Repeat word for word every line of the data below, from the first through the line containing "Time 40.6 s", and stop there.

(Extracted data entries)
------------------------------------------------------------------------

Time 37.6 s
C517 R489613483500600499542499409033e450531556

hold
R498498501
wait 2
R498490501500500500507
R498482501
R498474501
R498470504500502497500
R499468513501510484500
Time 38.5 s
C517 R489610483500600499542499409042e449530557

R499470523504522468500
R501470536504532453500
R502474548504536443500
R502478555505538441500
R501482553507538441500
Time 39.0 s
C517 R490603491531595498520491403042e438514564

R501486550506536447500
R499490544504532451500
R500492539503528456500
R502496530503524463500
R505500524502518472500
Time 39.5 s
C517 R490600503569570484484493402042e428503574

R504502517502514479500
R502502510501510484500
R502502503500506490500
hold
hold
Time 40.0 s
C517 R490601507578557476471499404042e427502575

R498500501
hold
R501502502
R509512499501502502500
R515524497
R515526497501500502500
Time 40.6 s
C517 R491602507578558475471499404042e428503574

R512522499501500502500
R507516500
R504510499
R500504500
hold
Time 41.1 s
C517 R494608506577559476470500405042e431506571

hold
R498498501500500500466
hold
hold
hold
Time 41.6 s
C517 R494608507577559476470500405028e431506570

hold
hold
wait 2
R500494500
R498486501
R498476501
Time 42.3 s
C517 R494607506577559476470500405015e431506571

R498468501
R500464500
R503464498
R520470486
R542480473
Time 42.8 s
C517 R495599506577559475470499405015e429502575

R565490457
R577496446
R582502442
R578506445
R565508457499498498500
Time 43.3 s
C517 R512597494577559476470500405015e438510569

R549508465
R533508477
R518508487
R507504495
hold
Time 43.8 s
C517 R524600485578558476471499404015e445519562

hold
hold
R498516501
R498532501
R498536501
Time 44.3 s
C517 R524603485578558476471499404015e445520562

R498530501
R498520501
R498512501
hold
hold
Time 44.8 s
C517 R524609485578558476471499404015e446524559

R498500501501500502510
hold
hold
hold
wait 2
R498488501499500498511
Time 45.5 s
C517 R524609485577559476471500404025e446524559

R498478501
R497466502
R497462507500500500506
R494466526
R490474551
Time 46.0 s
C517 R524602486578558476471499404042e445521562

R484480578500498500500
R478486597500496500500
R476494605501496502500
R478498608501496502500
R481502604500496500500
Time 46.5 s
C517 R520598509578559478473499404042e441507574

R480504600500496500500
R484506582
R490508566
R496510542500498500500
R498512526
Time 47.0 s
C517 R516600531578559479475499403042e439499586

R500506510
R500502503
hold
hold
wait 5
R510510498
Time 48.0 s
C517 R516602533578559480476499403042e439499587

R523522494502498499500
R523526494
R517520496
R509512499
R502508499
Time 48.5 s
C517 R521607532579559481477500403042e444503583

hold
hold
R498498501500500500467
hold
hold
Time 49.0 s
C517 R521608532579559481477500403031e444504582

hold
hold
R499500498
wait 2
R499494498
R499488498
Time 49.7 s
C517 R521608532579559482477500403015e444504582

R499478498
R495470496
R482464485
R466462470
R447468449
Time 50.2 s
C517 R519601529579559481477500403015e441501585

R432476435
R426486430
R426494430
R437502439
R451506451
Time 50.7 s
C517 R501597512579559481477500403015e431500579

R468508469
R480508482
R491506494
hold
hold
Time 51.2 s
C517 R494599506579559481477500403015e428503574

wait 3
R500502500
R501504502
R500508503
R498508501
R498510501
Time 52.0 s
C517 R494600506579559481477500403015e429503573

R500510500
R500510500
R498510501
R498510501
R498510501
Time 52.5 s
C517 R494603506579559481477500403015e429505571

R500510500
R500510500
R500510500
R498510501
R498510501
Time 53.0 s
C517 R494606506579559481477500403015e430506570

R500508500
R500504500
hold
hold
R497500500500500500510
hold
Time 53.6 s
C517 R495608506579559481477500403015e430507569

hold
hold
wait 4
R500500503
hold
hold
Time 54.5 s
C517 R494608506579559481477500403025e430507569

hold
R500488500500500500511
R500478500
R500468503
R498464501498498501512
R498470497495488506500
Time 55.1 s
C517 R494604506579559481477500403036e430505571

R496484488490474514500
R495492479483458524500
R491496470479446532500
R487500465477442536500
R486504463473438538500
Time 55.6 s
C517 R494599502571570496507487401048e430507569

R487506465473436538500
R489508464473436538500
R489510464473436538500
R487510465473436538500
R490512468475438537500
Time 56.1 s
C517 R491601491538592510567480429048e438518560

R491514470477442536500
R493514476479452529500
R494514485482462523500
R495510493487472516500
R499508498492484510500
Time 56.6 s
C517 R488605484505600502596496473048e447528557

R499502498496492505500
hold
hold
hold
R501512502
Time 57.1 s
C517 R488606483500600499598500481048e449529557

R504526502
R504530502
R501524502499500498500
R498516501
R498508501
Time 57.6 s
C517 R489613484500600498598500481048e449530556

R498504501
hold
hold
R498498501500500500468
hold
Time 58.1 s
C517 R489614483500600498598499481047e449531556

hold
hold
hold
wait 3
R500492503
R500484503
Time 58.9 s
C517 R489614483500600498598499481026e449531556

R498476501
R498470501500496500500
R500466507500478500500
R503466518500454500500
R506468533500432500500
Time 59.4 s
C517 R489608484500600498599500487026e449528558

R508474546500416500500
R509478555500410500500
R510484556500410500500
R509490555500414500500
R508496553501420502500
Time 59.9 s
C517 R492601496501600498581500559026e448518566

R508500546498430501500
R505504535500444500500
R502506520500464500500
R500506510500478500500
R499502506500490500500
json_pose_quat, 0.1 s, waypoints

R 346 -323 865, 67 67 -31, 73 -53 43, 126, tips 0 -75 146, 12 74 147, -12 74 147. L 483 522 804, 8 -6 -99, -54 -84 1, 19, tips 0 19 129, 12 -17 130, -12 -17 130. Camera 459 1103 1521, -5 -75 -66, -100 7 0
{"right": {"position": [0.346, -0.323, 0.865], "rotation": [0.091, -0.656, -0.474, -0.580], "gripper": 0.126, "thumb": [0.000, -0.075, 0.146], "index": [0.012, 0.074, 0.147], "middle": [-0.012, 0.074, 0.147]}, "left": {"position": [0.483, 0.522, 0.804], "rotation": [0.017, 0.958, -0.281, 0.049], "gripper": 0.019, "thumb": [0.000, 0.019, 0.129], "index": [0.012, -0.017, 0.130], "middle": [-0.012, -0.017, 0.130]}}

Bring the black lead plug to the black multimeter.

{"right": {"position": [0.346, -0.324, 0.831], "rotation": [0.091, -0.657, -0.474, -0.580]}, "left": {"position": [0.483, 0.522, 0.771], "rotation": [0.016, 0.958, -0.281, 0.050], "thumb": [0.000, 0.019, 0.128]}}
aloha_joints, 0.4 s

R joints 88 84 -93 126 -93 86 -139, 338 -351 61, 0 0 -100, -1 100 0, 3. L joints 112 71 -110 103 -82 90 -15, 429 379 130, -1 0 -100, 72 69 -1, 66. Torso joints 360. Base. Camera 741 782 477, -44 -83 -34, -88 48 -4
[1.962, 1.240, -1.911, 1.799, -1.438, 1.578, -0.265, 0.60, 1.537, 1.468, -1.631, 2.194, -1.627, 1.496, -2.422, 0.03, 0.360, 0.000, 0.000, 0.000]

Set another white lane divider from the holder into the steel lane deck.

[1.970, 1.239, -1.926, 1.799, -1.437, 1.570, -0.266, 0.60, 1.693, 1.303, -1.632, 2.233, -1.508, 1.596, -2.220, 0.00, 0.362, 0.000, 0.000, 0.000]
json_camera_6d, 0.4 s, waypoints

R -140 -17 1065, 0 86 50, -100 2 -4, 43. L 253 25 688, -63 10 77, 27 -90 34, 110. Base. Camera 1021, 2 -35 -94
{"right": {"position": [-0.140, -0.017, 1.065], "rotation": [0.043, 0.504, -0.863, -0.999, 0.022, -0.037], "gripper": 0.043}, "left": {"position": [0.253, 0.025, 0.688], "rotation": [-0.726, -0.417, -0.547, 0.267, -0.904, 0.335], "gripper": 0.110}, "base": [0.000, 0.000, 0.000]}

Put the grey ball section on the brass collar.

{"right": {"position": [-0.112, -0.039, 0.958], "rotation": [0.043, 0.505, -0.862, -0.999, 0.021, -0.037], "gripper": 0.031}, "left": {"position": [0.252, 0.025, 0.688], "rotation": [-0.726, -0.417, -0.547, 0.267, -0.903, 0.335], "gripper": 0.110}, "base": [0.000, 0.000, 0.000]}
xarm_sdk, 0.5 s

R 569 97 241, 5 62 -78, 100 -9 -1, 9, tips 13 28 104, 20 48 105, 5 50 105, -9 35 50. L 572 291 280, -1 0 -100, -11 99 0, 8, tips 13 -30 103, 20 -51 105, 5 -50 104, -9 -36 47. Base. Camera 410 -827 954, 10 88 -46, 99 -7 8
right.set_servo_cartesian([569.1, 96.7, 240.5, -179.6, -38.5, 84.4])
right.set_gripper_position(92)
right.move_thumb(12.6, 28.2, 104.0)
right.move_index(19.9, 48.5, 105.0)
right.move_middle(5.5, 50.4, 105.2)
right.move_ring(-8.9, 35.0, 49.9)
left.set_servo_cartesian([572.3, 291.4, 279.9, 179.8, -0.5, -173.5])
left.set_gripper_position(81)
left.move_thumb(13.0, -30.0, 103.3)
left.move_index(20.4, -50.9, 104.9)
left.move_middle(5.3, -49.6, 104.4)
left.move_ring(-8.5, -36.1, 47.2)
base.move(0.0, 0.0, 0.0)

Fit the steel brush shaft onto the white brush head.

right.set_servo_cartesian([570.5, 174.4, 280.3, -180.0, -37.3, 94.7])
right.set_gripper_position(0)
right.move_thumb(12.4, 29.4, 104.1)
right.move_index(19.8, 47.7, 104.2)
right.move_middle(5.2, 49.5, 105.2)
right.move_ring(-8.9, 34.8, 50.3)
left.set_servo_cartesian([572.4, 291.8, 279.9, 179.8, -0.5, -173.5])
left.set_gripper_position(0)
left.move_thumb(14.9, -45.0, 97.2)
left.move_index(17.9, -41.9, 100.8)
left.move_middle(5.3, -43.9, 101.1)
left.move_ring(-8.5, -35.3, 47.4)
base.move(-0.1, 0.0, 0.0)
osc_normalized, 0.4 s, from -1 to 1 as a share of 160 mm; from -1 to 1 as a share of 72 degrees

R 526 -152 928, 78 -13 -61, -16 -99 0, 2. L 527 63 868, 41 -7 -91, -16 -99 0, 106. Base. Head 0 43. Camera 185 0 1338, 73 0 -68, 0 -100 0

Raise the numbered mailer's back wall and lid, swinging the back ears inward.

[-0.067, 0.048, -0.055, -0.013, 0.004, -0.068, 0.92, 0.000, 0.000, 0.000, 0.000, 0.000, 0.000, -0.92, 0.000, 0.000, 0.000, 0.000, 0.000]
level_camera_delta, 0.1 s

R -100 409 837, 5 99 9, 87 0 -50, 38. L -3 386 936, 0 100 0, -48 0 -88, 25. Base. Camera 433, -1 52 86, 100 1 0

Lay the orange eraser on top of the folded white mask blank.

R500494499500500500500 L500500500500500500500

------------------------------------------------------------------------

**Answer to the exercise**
Time 37.6 s
C517 R489613483500600499542499409033e450531556

hold
R498498501
wait 2
R498490501500500500507
R498482501
R498474501
R498470504500502497500
R499468513501510484500
Time 38.5 s
C517 R489610483500600499542499409042e449530557

R499470523504522468500
R501470536504532453500
R502474548504536443500
R502478555505538441500
R501482553507538441500
Time 39.0 s
C517 R490603491531595498520491403042e438514564

R501486550506536447500
R499490544504532451500
R500492539503528456500
R502496530503524463500
R505500524502518472500
Time 39.5 s
C517 R490600503569570484484493402042e428503574

R504502517502514479500
R502502510501510484500
R502502503500506490500
hold
hold
Time 40.0 s
C517 R490601507578557476471499404042e427502575

R498500501
hold
R501502502
R509512499501502502500
R515524497
R515526497501500502500
Time 40.6 s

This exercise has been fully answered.